– Ну, пришли мы, а там девок уже набрано страсть Господня, – начала наконец рассказывать Желябужская, – построили их всех в ряд, и мы, старухи, тут же стоим; вдруг царь выходит… Посмотрел он, посмотрел да шасть прямо к Марьюшке, а она, моя голубушка, испугалась, трясется вся; царь на нее глаза уставил и улыбается, а потом заговорил.
– Что ж заговорил-то он?
– Что? Известно, что при таком деле цари говорят, спросил, чья она… про Петровну говорила…
– Про Петровну?
– Ну да, Марьюшка сказала, что у нее есть мамушка Петровна.
– Дура девка!
– А ты не очень-то! – вступилась бабка. – Ты что? Дворянин мелкий, а она… поди-ка достань ее теперь, царевну-то!
– Куда уж нам! – самодовольно улыбаясь, проговорил Хлопов. – Теперь ее и Марьей не назовешь, величай царевной.
– Посмотрел это ее царь, – продолжала Желябужская, – поговорил с ней, а на других-то уж и смотреть не стал, повернулся и вышел, а тут вскорости и боярыни пришли, поклонились ей с таким почетом, объявили царскую милость, повели на верх… вот и все, – заключила она.
Хлопов перекрестился, положил земной поклон и встал.
– Оглянулся Господь и на нашу бедность, – промолвил он радостно. – Знаешь ли, матушка, какое счастье-то, когда дочь царица? Понимаешь ли?
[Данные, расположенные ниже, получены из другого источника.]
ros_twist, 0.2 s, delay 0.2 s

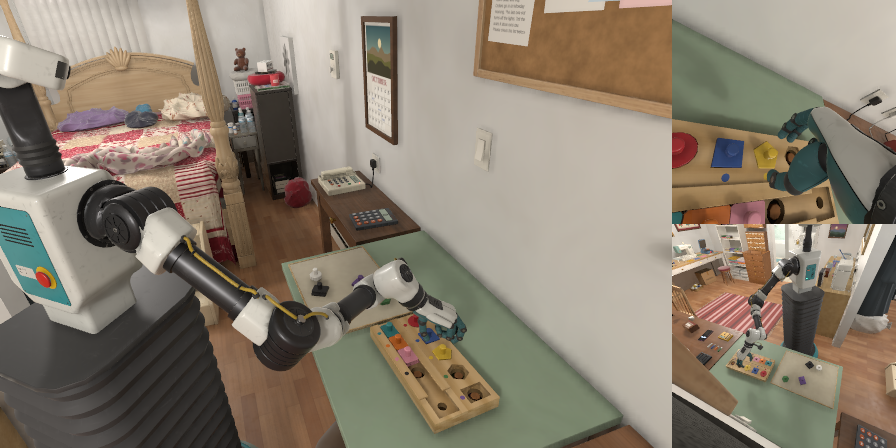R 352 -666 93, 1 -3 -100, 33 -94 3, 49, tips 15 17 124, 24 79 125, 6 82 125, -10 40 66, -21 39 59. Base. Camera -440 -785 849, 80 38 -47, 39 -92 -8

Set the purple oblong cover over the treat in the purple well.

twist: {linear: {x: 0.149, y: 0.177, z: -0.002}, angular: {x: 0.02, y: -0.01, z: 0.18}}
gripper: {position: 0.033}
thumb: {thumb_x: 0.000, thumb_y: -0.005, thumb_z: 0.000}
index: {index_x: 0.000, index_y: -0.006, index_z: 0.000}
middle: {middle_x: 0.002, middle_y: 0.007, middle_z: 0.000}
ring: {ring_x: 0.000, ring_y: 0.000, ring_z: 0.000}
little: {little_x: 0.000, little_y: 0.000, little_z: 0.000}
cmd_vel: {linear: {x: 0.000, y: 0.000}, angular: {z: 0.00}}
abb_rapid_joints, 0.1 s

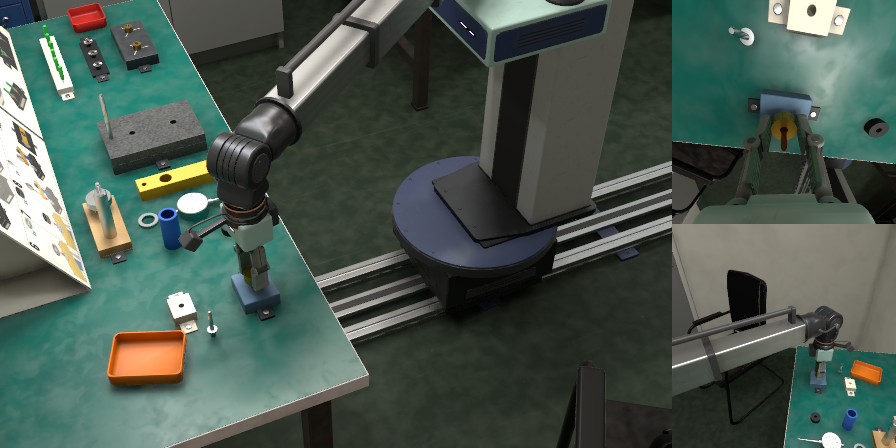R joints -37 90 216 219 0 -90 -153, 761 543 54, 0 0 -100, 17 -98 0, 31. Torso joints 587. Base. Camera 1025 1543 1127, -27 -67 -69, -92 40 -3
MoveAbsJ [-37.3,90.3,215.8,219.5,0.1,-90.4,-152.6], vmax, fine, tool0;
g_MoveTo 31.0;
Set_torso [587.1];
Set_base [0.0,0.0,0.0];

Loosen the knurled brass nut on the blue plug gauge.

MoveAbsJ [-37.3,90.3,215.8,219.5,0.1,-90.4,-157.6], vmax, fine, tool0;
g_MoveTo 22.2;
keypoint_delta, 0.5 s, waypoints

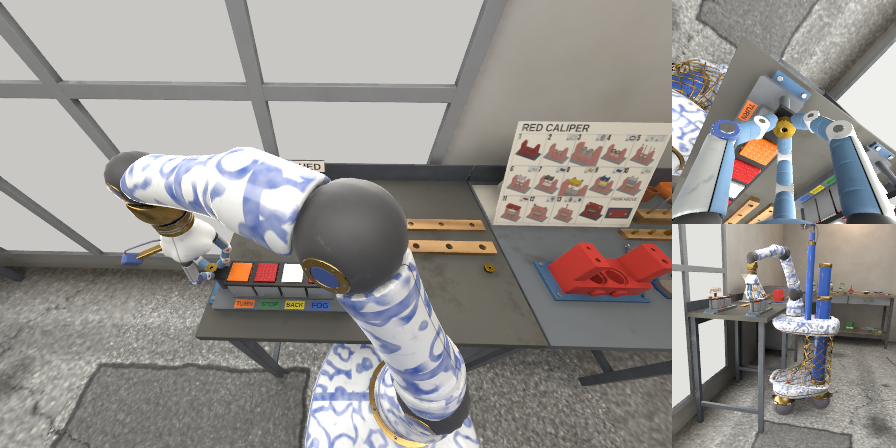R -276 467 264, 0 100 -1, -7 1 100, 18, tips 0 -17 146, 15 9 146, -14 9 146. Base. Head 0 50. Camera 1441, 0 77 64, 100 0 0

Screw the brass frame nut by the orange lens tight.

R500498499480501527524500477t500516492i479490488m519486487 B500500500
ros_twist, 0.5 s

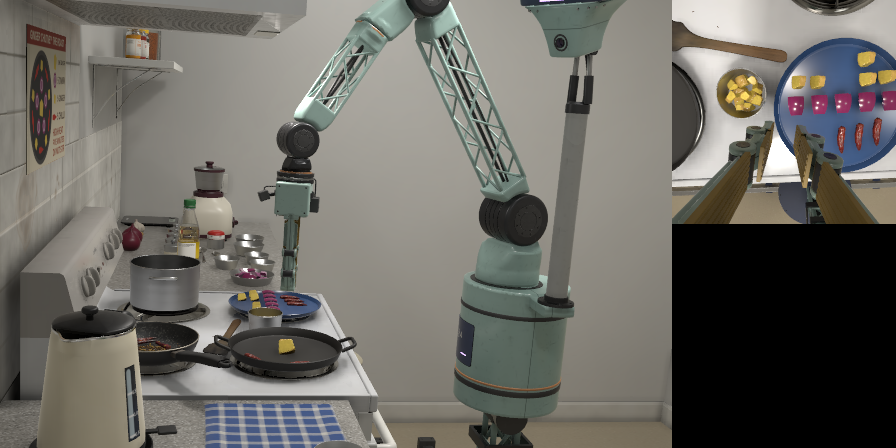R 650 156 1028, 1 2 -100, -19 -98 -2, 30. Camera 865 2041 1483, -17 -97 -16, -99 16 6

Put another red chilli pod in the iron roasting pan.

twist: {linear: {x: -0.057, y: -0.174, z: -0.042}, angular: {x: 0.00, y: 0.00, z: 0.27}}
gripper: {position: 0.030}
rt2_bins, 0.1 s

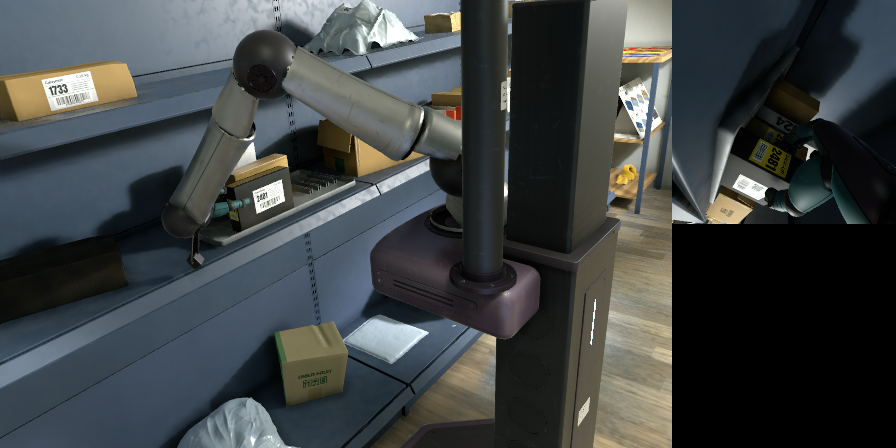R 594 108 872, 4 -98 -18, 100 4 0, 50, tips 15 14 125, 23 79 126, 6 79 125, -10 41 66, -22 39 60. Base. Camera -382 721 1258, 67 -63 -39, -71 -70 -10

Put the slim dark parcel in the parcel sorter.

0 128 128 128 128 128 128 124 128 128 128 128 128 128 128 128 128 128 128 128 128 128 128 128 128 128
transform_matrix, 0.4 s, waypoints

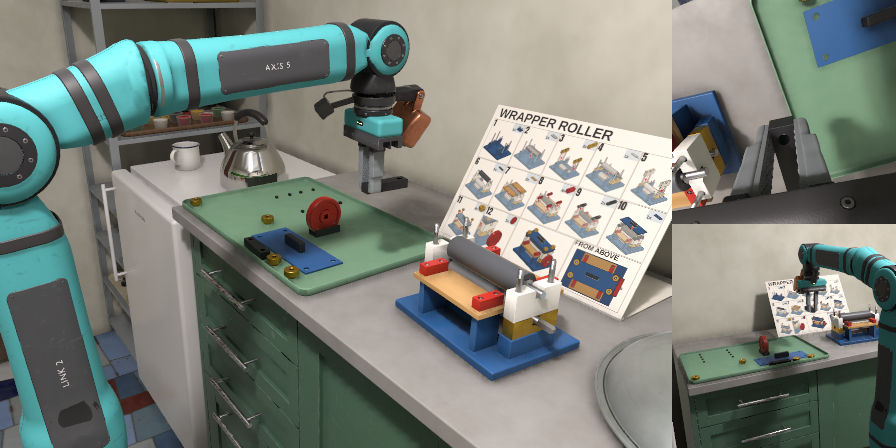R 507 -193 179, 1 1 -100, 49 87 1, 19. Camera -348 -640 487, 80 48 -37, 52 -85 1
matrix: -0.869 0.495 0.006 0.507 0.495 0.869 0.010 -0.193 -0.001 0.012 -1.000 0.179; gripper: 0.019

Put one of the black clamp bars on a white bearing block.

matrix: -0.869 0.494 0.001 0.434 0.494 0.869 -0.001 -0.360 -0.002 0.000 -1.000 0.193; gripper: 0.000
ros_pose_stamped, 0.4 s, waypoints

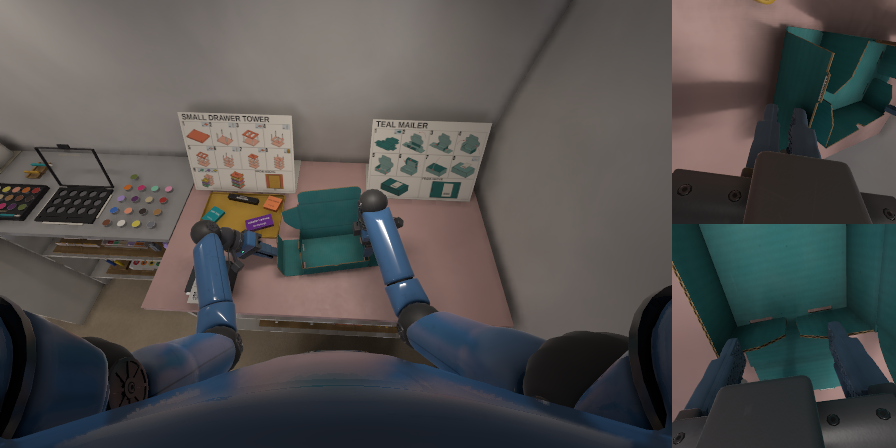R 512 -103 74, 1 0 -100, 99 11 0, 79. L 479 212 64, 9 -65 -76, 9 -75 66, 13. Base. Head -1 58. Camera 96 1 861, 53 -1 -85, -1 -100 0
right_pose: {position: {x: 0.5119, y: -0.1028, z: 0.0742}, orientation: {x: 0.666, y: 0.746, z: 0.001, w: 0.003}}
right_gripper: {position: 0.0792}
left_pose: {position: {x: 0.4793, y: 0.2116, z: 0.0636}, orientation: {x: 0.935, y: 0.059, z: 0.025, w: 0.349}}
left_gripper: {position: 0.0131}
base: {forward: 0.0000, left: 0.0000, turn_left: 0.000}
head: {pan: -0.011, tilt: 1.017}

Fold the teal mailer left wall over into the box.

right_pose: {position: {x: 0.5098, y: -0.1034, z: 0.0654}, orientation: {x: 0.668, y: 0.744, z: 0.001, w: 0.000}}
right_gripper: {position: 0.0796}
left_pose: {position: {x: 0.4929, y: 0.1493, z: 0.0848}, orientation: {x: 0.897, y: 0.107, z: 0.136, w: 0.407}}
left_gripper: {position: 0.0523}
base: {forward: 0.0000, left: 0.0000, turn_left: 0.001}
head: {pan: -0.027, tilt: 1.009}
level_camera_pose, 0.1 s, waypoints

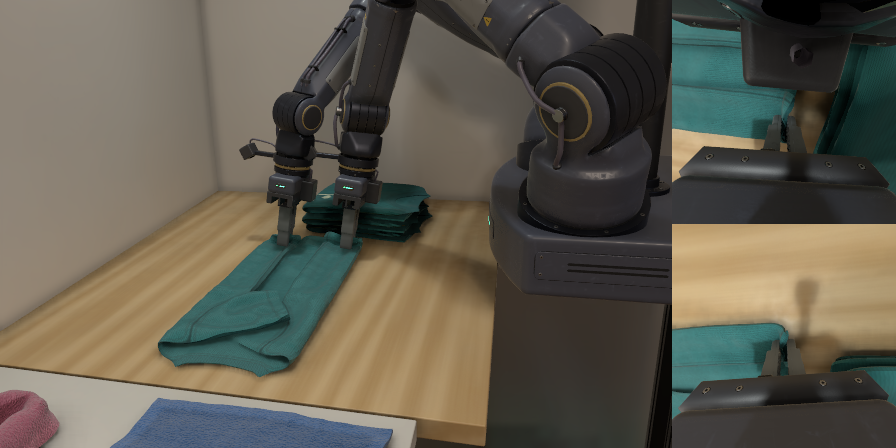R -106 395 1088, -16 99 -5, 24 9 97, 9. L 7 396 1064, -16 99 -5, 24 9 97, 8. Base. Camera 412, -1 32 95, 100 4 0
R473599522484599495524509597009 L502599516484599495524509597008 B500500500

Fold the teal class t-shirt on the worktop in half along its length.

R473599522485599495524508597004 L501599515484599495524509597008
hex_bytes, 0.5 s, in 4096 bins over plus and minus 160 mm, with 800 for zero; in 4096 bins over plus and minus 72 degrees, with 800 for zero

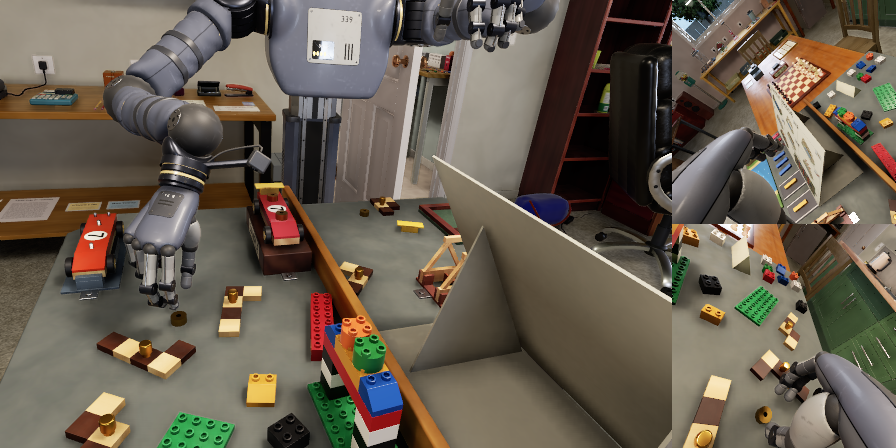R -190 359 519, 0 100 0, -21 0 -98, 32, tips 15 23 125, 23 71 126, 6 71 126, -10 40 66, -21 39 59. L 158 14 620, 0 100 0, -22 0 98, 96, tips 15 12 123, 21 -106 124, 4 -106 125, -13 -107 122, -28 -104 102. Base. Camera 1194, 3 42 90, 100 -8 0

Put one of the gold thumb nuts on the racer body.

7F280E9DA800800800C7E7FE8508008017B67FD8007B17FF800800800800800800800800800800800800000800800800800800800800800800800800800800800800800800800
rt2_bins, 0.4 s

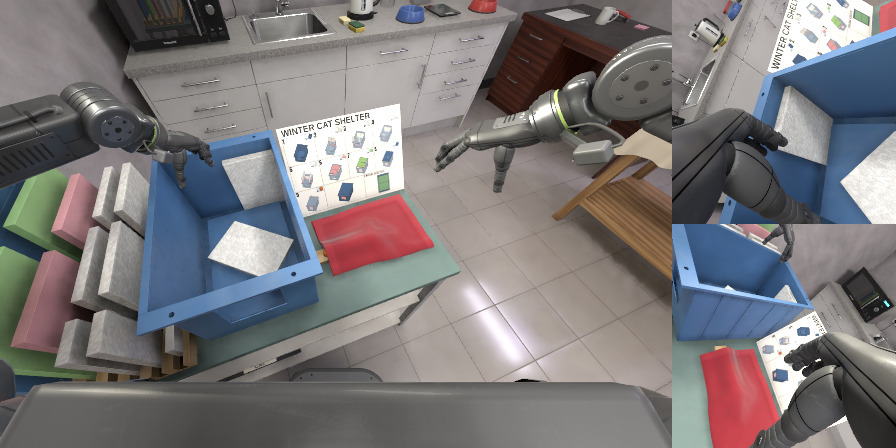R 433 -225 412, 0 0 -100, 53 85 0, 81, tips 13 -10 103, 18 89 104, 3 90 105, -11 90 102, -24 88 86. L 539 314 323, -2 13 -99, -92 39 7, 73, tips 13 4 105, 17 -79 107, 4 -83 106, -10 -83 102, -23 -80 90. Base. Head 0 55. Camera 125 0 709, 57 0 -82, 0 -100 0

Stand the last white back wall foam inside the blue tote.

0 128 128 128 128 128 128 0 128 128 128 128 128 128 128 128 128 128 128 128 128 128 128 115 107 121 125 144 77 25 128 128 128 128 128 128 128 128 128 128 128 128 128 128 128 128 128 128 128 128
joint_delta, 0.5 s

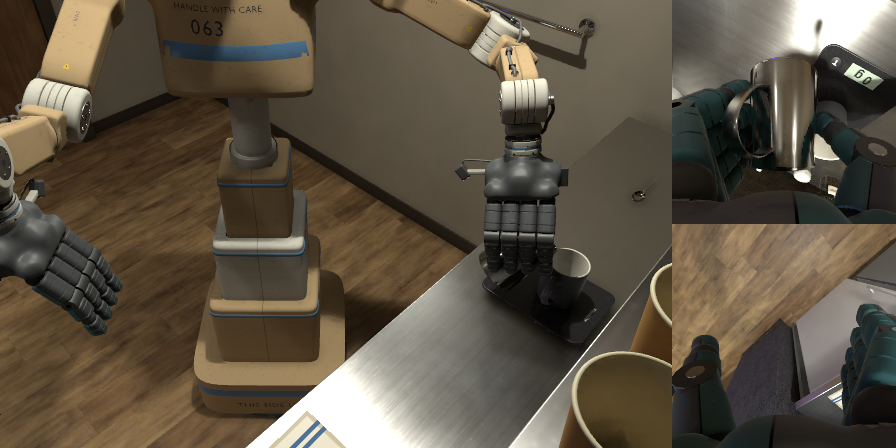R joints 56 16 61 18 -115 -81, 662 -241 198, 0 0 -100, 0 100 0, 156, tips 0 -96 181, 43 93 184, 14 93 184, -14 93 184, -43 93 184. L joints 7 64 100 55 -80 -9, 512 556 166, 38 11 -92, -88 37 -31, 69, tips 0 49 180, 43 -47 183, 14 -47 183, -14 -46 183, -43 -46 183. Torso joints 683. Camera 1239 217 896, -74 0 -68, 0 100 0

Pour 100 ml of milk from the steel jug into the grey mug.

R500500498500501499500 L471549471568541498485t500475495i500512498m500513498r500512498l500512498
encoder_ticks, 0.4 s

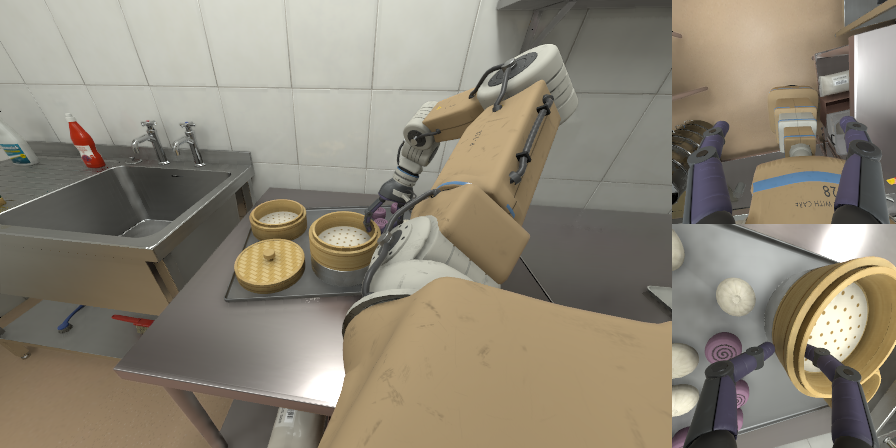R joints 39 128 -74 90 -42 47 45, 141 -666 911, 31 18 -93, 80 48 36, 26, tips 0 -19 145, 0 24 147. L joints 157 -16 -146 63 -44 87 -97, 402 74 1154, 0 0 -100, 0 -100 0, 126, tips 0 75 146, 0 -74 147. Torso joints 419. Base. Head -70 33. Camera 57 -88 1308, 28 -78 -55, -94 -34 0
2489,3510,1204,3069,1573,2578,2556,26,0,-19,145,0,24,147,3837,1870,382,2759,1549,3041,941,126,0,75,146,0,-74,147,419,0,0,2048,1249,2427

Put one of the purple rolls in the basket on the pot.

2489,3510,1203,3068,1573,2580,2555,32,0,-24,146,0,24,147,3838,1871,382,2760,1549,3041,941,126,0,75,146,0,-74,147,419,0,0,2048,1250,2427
– Уж и не говори, у меня в голове так и шумит, так и шумит, так просто звон какой-то, ничего не пойму, ничего не соображу.
– Сообразишь ли?..
Шум прервал речь Хлопова.
– Батюшка, бояре, родимый, царские бояре идут! – отчеканивала босоногая девчонка Грунька, влетая стрелой в светлицу.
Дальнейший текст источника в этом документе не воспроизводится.